历史

引言(1/2)

    政治需要清晰的思维:安东尼·德·雅赛的自由主义新解

    “权力易使人腐化,绝对权力绝对使人腐化”——19世纪最伟大的英国历史学家阿克顿爵士的这句名言一针见血地道中了问题的要害。权力并非总是服从崇高的道德准则——即使它最初就是为了维护这些准则而建立的。因此,那些带有阿克顿爵士烙印的自由主义者,对国家在其领土内所拥有的权力垄断持有明显怀疑的态度。他们始终试图通过建立一种以法律制约权力的制度性秩序来与可能的滥用权力行为作斗争。不过在安排这一制度性秩序之前,还必须做其它某种考虑:那就是清楚地表述基本原则本身。正如自由主义在17、18和19世纪的欧洲的发展,自由主义把这一点当成了自身的主要任务。英国哲学家约翰·洛克在他1689

    年发表的《论政府》中把保护个人对生活、自由和财产的自决权提升为国家的目的。德国哲学家马努埃尔·康德在他1794年发表的《理论与实践》一文中把所有天性理智的人们对法律的可能赞同当作为考量权利的合法性的普遍适用的尺度来要求。无论是洛克还是康德,他们的共同之处是,他们想要尊奉有关如何行使和限制权利的理性的、不可推翻的和普遍适用的原则,以使人类不至于压迫同类。
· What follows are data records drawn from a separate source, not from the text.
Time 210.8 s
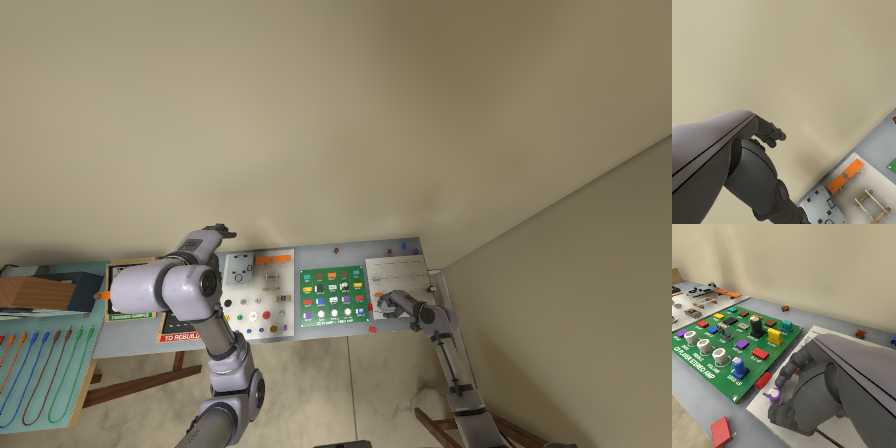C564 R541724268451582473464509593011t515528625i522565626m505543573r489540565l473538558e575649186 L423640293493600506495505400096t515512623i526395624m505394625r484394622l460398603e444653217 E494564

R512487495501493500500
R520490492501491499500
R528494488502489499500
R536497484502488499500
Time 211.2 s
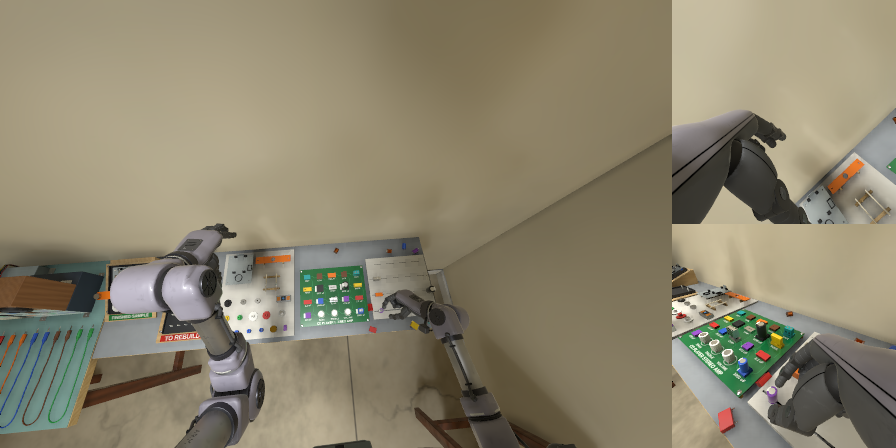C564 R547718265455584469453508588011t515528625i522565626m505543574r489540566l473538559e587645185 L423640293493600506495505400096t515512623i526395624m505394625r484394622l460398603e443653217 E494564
    实际上,他们的目的充其量只是部分得以实现。现代宪法国家无论如何都有办法在某种程度上拴住权力。尽管如此,自由主义的统治从来就不是没有争议的,即使它在19世纪的鼎盛时期。才过了不久,在德国有像俾斯麦这样的保守党人和反动人物,在法国有拿破仑三世,在英国则有本杰明·迪斯累里——他们就已把自由主义者所创造的国家民主工具用于自身的目的。各种内容广泛的再分配制度现在使得统治者能够采取相当随意的政治行动。他们现在打着新的旗号,重新搬出了封建特权国家的传统。甚至社会主义或者社会民粹主义性质的、以“进步”自居的运动现在也开始侵蚀一种建立在维护个人自主权和使强制最小化这类价值观念基础之上的自由主义秩序。纵然自由主义的反对者从未信守他们有关达到新的、更高的福利水平的诺言——而且他们也无法信守诺言,因为他们所推行的政策使得作为唯一真实的增进福利的源泉的市场失去了效力——自由主义者也为此陷入了只有招架之功的境地。他们当中的许多人越来越多地尝试着去适应新的国家主义的诱惑,以便如此通过放弃原则来至少换取短期的竞选胜利。其结果是可想而知的:尽管在所有基本的政治流派当中,当属自由主义本来为自己打下了最为明确、最坚实的理论基础,但自由主义已经朝着在其历史进程中最为多样化的方向发展。作为现代政治流派中生存最为长久的政治流派,它所受到的政党政治的强力压制、利益政治的引诱和其它的精神渗透也最为长久。许多XXX自由主义”(民族、社会、生态、新、后自由主义)目前在许多国家里都存在,拿它们就能说明这一点。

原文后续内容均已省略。